By Osama Manzar
Founder Director
Digital Empowerment Foundation
In the digital age, where copious amounts of free information are available in public domain, the menace of misinformation, propaganda and personal attacks is bound to exist. It is certainly not new in the world of social media. In the last few months, however, social media has been at its worst. At the same time, it is also struggling, taking baby steps towards improving itself.
As the 2019 General Election comes to a close, I have come to strongly believe that social media is the tool for new age information warfare. A vast pool of easily-available digitised information has given swift access to miscreants as well as politicians to formulate their parallel versions of the truth.
Riding on networking, information sharing and propaganda, political parties have set up war rooms, garages and factories. Hours and days at a stretch are being spent to manufacture disinformation, disseminate it through public or private communication channels, and wait for it to play up.
In the last one month, India has witnessed unprecedented levels of misinformation, lies, fables and manufactured statistics being fed to people through their mobile devices. The systematic, organised way in which large amounts of misinformation is reaching the masses is leaving the public confused between right and wrong and between relevant and irrelevant. Adding fuel to the raging fire is the usual public apathy towards “fact-checking” and verifying the information they are consuming.

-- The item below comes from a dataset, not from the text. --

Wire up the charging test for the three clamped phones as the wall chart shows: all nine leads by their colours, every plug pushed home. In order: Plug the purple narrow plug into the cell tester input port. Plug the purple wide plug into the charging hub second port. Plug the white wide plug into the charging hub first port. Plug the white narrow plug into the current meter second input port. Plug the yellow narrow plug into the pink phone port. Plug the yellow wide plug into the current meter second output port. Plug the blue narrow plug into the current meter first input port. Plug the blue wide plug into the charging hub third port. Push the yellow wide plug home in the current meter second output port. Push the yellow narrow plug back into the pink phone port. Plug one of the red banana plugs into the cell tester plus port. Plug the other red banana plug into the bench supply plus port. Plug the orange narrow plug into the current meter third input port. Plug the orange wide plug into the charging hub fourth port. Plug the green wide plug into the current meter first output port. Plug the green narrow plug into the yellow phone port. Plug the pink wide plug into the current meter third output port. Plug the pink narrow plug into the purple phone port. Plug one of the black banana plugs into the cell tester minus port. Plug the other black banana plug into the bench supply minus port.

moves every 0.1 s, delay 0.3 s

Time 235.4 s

Mainstream media houses, with their political biases and jingoism in prime time spotlight, have blurred the lines between fake and fact, reporting and opinion, objective and subjective. Gone are the days of media objectivity. And, unfortunately, the systematic and organised voices are louder even though they may not be credible.
But hey, what is a credible source in the age of social media and instant messaging platforms?
Believers are following a storyline and their influencers; non-believers are following the other narrative that feeds their ideas leaving them in an echo chamber of toxic information. With mainstream media channels, in many cases, becoming the mouthpieces of political parties, believers don’t get to hear the non-believer’s storyline with objectivity and non-believers don’t get to hear the believer’s storyline with objectivity.
Clearly then, the ongoing elections are being contested on the basis of “my information” versus “your information” and not necessarily on facts and lies.
People find it easier to believe a piece of information if it aligns with their political, religious or personal ideology or biases and favourites. They ignore the idea that their friends, family or networks could also be pushing misinformation, by choice or by chance.
After all, misinformation manufacturers aren’t just working out of their head offices in the national capital, but are even operational at the district, block and village level. They are using the media of text messages, voice notes, photographs and videos; and they are grabbing the attention of their audiences through humour, sarcasm, memes and gifs. If everything fails, they return to the usual emotional approach — a misguided sense of religious and nationalist identities.
If there are few fact finders who are trying to bust hoaxes and fake information circulating online, they are attacked, trolled, mocked and bullied by fake news manufacturers. Besides, how many fake news busters would even be enough for a population of 1.3 billion people?
In the ongoing phase of information war and misinformation spread, the biggest and most powerful weapons are the “likes”, “shares” and “forwards”. Do you know that Facebook alone deleted two billion fake accounts last year, and the platform deletes approximately one million fake accounts every day? Imagine the amount and scale of (mis)information manufacturers that could come your way. In a country of 900 million Indian voters, at least 200 million use social media and instant messaging platforms on a daily basis. Each one of them is connected to hundreds and thousands of individuals, mostly those with a mobile phone in their hands but some also who have no devices. The problem, however, does not lie in the platforms, it lies with the people. The masses have not been trained and equipped to produce content. They are largely consuming content, and passing it on further for the sheer enjoyment of sharing, without pausing and thinking about its consequences.
The scale and volume at which misinformation is being created; we may need to develop large scale cadres of MIL experts (media information literacy experts) at community levels to reinstall our messaging patterns. If this isn’t done on a priority basis, our society is at a serious risk of information toxicity.